Computational Accounts of Production

Synopsis:

Connectionist and spreading-activation models of language production (lexical and syntactic production, but with a focus on speech errors)
Information theoretic models of incremental language production (phonetic, morphological, syntactic, and extra-syntactic preferences)
Computational models of adaptation in language processing (implicit learning, ideal observer models)
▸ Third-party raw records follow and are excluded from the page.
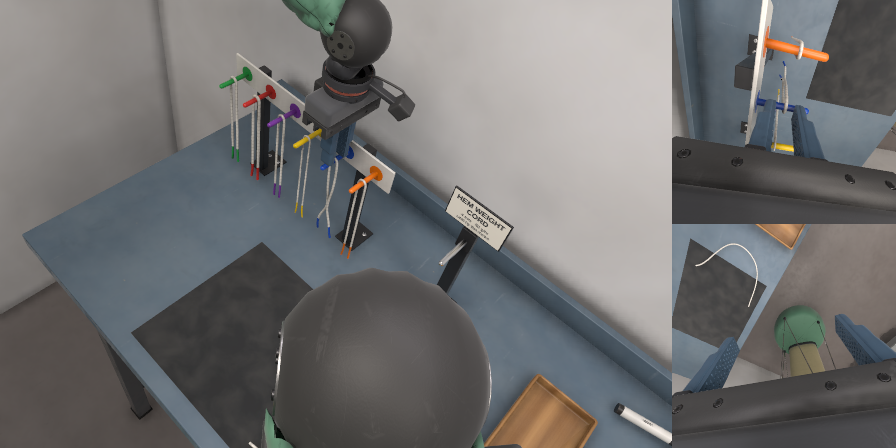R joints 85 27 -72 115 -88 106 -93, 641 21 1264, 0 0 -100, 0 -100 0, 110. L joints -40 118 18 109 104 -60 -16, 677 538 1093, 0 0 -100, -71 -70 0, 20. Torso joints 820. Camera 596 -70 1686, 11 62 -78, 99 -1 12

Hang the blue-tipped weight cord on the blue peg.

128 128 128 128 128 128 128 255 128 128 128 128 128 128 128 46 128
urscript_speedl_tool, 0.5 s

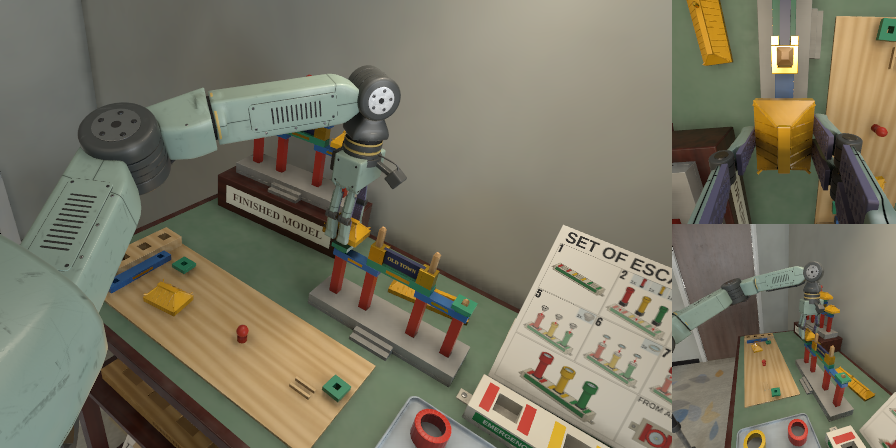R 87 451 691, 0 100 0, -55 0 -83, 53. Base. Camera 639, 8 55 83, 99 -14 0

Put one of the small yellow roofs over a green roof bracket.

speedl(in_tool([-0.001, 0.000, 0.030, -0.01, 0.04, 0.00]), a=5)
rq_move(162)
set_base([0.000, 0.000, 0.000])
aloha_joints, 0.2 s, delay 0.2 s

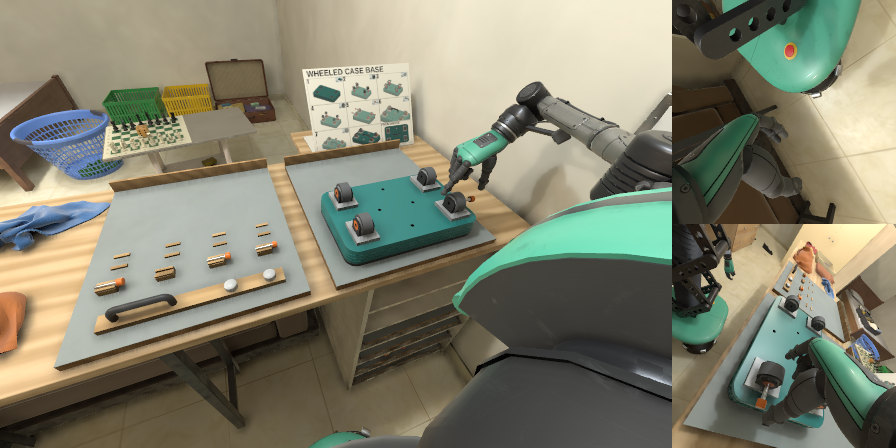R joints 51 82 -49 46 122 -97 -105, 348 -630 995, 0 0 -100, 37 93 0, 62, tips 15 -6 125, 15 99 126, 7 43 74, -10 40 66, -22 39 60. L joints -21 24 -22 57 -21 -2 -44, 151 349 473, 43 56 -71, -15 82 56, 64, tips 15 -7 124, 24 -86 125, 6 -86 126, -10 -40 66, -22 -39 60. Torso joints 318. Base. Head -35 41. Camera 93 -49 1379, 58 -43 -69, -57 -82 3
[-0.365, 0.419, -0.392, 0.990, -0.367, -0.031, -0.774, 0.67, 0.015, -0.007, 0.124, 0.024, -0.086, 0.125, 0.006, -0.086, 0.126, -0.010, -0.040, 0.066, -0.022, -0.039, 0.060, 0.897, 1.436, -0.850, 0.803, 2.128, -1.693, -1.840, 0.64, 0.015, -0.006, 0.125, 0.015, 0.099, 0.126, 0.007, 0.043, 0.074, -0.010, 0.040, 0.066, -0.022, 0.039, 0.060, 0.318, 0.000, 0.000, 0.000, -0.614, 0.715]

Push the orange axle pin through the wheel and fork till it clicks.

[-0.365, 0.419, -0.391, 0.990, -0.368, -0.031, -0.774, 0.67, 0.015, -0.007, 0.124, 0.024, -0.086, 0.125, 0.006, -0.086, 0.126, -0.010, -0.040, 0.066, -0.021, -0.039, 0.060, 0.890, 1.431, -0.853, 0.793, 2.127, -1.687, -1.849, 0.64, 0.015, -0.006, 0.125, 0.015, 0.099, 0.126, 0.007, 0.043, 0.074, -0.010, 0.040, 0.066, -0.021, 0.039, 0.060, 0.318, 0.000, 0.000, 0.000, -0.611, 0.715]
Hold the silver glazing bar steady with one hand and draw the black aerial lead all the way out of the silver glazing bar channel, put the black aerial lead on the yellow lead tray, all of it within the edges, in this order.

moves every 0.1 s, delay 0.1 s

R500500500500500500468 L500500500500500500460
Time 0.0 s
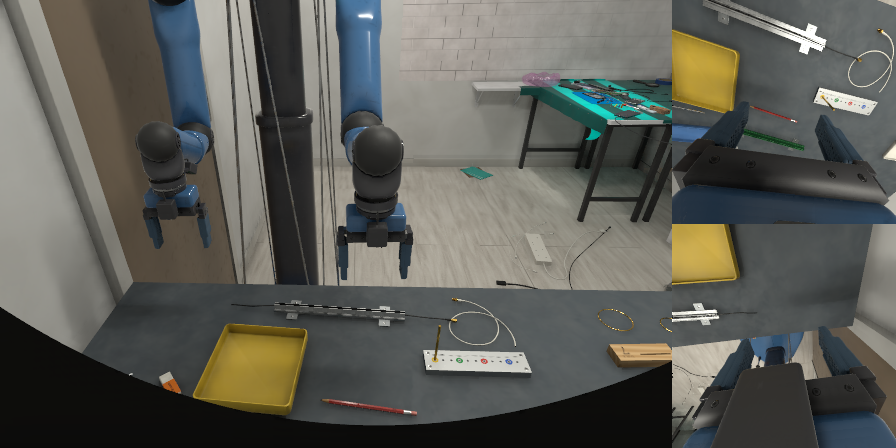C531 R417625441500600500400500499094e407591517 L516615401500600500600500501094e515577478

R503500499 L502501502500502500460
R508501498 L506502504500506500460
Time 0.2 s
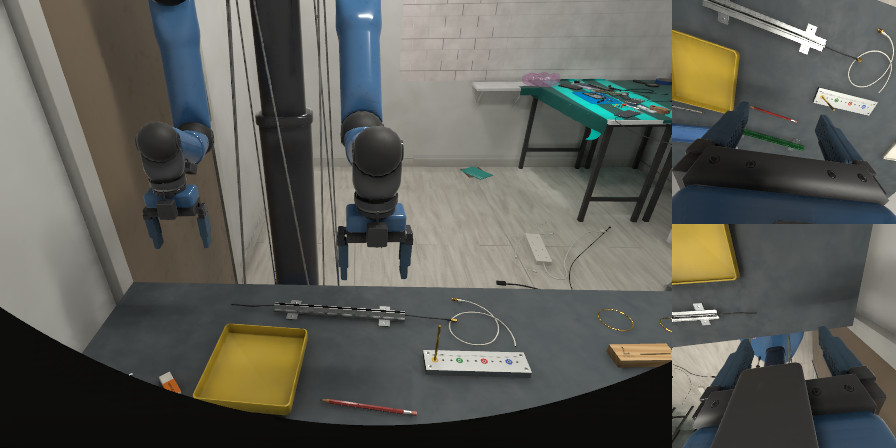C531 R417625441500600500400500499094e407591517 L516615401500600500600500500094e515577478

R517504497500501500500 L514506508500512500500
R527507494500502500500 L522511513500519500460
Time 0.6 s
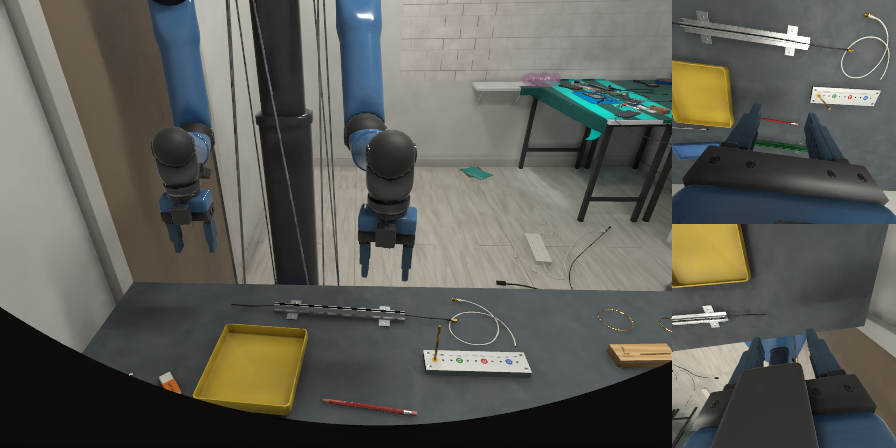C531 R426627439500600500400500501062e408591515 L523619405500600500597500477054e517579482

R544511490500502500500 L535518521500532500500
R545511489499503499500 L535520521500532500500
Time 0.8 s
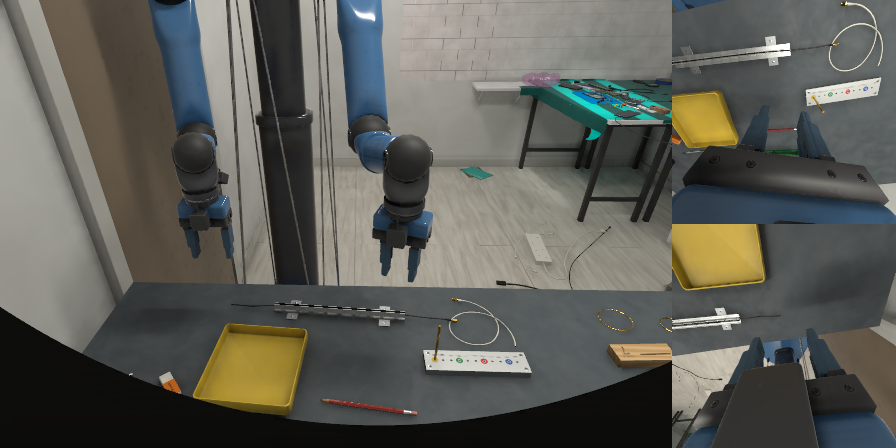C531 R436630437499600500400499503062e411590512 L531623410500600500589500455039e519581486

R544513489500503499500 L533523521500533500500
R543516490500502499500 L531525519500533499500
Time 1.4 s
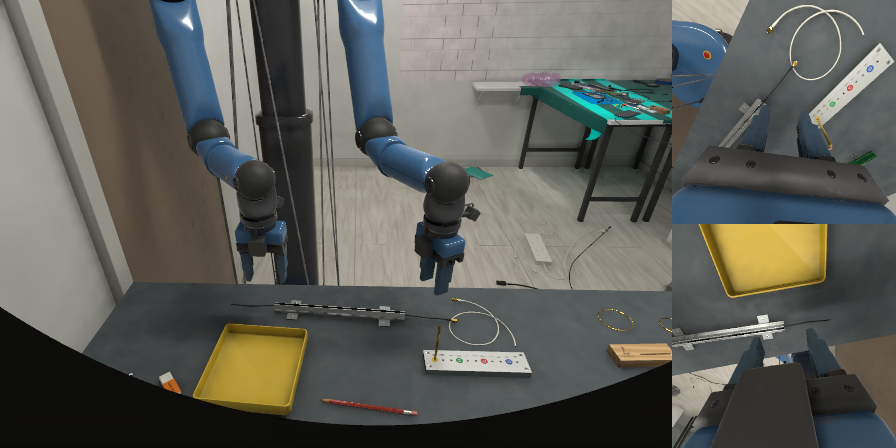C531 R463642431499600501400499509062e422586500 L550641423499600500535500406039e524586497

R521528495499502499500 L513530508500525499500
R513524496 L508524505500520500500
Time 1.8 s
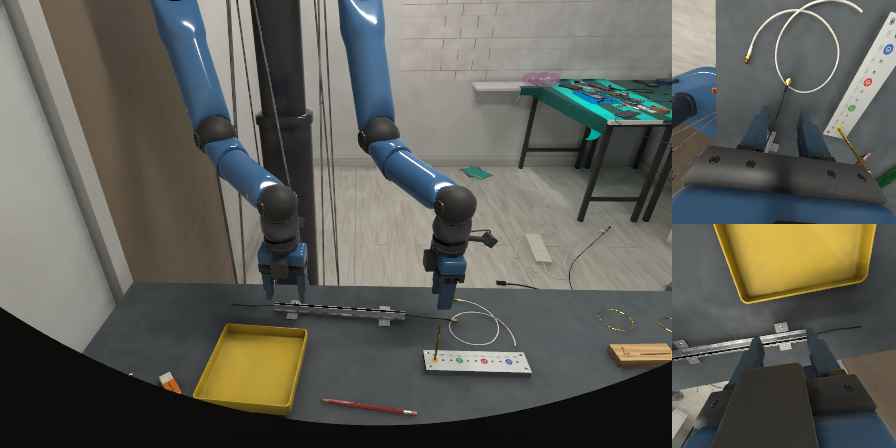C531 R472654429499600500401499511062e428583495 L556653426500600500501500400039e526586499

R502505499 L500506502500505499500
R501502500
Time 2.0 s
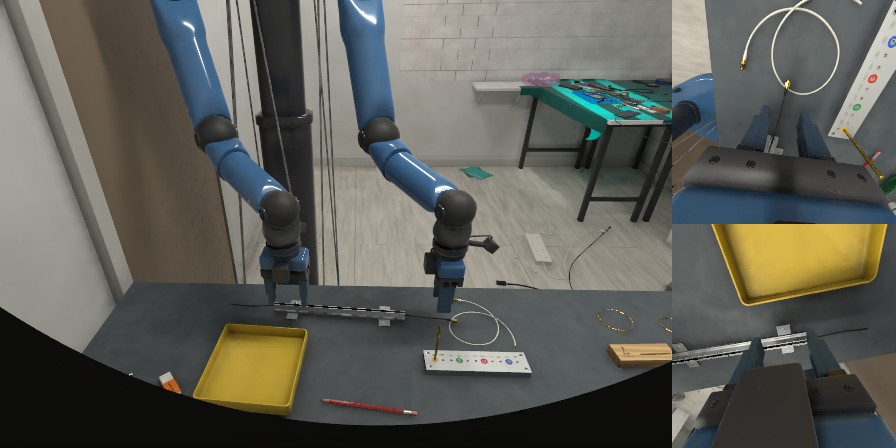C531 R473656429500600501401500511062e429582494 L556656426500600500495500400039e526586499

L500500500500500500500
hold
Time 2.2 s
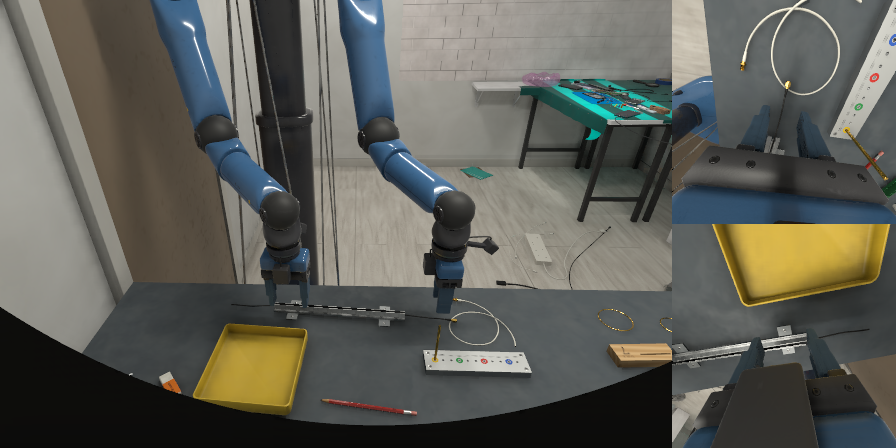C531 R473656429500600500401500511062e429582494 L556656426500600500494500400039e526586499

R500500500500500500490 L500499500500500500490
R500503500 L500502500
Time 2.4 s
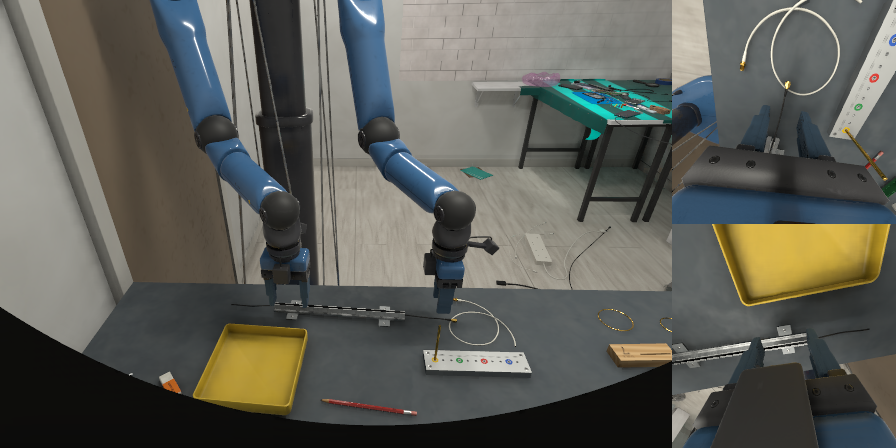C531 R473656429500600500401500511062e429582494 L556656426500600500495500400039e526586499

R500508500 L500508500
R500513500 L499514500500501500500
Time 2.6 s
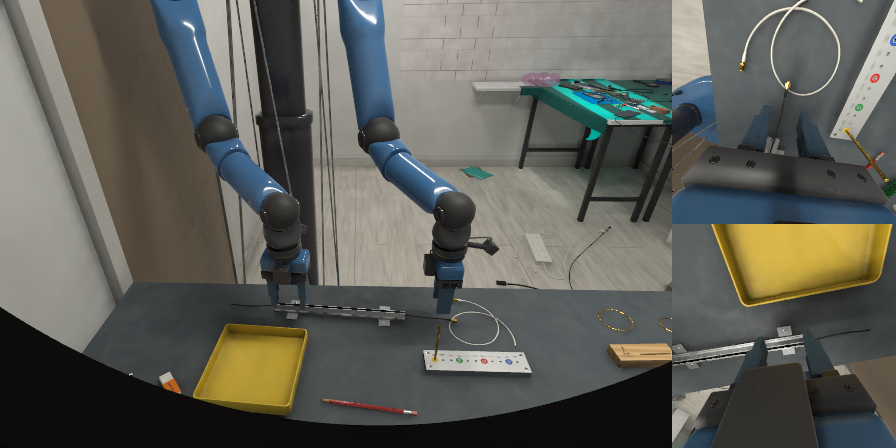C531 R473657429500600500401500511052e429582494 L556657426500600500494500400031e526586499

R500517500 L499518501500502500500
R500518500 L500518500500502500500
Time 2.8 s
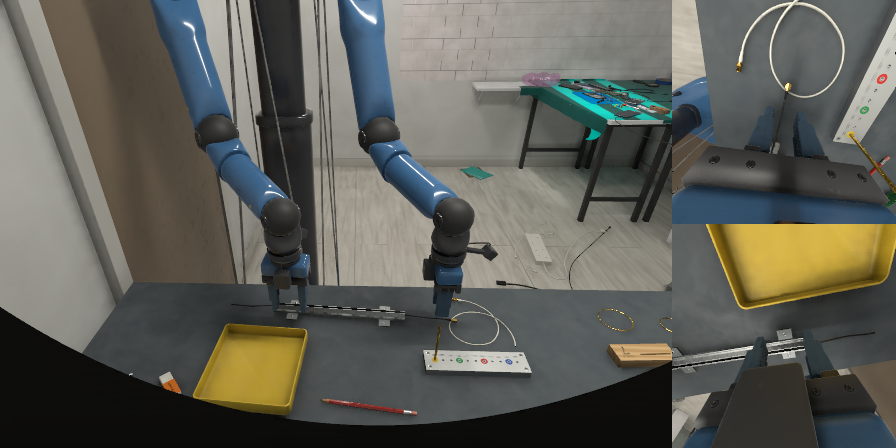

We will start with a quick refresher (written for language researchers) on probability theory and information theory and then read a lot of papers on examples of how information content, entropy, etc. affect language production. The goal of the class would be to provide a thorough introduction to these topics, but also to discuss the short-comings of these types of accounts and their relation to other mechanistic accounts of language production.

Prerequisites

The seminar is intended for graduate students though I may consider advanced undergraduate students with a psycholinguistics background and strong interest. A very basic background in probability theory is assumed, but we'll go through the basics at the beginning of the class.

Requirements

This will be a reading/discussion seminar (not a lecture). So, even if you plan to audit I would appreciate if you do the readings (see webpage for more detail on requirements etc.).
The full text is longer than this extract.